Phonographic Performance Company of Australia (PPCA) input agreement: sound recordings

A photograph of a woman signing a contract
Photo by Leon Seibert on Unsplash
A photograph of a woman signing a contract
Photo by Leon Seibert on Unsplash

When registering your sound recording with the Phonographic Performance Company of Australia (PPCA), you need to sign an input agreement – a contract – with the PPCA. An input agreement authorises PPCA to collect public performance communication and broadcast royalties on your behalf and it is important you understand that agreement. All PPCA licensors are able to receive free legal advice from Arts Law about their input agreements.

An artist recently registered sound recordings with the PPCA. The PPCA provided him with the input agreement and directed him to Arts Law for advice on direct licensing guidelines and the input agreement.

Arts Law advised the artist on his rights and obligations of the input agreement. One of the obligations of the input agreement is to have direct licensing guidelines.

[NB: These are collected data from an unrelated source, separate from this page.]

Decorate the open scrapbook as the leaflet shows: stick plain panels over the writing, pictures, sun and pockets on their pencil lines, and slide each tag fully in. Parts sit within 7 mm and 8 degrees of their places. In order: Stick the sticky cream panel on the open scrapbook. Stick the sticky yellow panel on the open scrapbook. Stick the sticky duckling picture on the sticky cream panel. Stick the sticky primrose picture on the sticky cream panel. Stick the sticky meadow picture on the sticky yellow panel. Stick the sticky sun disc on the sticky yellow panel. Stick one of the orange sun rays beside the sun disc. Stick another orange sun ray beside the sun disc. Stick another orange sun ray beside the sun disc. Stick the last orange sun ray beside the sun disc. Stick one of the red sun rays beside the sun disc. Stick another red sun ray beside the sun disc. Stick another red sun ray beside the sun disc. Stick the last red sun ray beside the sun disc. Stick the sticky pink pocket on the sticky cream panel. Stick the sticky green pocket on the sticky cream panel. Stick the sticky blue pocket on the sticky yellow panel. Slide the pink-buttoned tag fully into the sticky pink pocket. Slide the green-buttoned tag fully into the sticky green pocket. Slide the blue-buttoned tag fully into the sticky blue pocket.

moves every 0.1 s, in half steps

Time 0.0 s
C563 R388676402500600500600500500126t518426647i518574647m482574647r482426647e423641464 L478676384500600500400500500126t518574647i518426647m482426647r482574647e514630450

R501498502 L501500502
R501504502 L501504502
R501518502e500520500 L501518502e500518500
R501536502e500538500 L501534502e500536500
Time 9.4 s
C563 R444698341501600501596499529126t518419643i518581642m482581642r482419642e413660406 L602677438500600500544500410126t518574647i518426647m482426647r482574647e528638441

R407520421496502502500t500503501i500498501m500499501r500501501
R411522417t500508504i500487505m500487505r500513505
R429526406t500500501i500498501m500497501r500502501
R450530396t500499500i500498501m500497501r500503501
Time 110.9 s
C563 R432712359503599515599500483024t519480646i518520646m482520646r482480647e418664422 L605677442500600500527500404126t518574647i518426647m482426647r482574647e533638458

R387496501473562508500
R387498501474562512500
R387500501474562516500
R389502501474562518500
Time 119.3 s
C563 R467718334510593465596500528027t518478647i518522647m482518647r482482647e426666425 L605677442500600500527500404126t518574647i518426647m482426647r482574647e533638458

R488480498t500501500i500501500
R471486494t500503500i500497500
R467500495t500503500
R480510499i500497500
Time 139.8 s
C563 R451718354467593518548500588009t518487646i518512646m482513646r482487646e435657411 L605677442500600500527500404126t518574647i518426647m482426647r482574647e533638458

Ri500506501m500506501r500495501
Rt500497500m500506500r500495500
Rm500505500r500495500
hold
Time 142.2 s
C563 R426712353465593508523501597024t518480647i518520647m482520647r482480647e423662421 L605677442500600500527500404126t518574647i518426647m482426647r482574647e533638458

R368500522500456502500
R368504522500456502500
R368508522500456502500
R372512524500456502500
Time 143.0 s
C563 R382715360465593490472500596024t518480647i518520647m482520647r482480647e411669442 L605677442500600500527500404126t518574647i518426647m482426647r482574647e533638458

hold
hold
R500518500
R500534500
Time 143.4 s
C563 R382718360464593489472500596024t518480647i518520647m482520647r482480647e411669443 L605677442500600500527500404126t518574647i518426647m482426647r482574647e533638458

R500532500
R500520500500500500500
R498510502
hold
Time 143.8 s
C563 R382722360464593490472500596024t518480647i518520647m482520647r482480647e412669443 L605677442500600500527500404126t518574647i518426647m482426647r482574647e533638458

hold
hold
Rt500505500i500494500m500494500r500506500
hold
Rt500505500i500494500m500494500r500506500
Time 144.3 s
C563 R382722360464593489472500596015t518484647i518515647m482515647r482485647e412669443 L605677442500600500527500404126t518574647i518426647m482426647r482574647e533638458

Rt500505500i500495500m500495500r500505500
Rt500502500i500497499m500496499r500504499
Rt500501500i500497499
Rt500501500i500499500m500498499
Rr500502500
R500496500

We directed the artist to our free downloadable information sheet on ‘Direct Licensing Guidelines’ and ‘Sample template’. Arts Law lawyer, Rebecca Simpson explained that the direct licensing guidelines refers to two licensing options for the sound recording:

  1. directs people to the PPCA to licence the transmission and public performance rights of their sound recordings; or
  2. directs people to licence the artist’s sound recordings through their own terms and conditions.

Option 1 is more suited to copyright owners that don’t have the necessary resources, experience or capacity to licence their sound recording every time a user seeks a licence.  Option 2 allows the artist to determine the rights and obligations of licensing their sound recording. Whatever option was selected, Arts Law advised the artist that the PPCA requires that licensors such as the artist make a copy of their direct licensing guidelines available to the public.

We also advised the artist of the different layers of copyright in a song. These are copyright in the musical composition, the lyrics and the sound recording. The PPCA collects royalties for the public performance and communication to the public of sound recordings. The Australasian Performing Right Association (APRA) deals with copyright in the music and lyrics. Essentially, these collecting societies take on the workload of granting licences on behalf of the copyright owner. 

The client was happy with the advice stating that “You guys provide an amazing service and were able to help me navigate a complicated topic”.

If you are unsure about any of the legal terms in an agreement affecting your arts practice, you should seek advice from an Arts law lawyer so you understand your rights and obligations.